Alan Grayson always tells it like it is. The rich do not trickle their Bush tax cuts down to employees. They put the money into villas and Mercedes Benz E-Class cars and bottles of Chateau D'Yquem wine.
Alan Grayson (D-Florida) wants everyone to know that he is not in favor of extending the Bush cuts for the wealthy, which would average out to about $83,347 a year for each person in the top 1 percent of the U.S. income bracket. To drive his point home, he made a list for lawmakers on the House floor Wednesday night of the many ways those "high and mighty" individuals making an average of $1.4 million a year will be able to use that extra cash.
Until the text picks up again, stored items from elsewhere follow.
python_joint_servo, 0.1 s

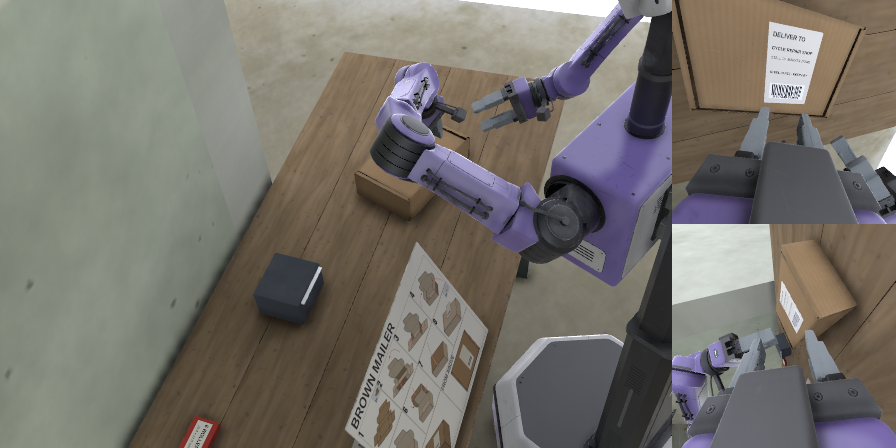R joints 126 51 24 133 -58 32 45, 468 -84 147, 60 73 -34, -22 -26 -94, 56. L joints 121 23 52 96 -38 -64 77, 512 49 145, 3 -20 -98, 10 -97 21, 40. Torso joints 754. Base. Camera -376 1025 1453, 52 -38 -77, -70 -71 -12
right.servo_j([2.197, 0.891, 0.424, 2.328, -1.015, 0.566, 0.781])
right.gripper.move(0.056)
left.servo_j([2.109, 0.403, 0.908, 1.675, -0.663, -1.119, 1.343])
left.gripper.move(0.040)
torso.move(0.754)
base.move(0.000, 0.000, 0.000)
"Here's one possibility: they can buy an $83,000 Mercedes Benz E-Class car, not just once, but every single year for the next decade," he said. "And each year, when they get tired of their brand new Mercedes Benz E-Class car, they can just give it to somebody 'cause they can afford another one. They can give it to a spouse, a sister, a son, a daughter -- anybody. Every single year for the next 10 years, the Republican tax plan is to give millionaires enough money for a Mercedes Benz."
Other things rich people can buy with those tax cuts, Grayson said, include a $64,000 Hermés bag, a bottle of Chateau D'Yquem wine from 1787, 20,000 jars of "their favorite mustard" Grey Poupon, and 800 luxury cigars, each of which they could light with a $100 bill.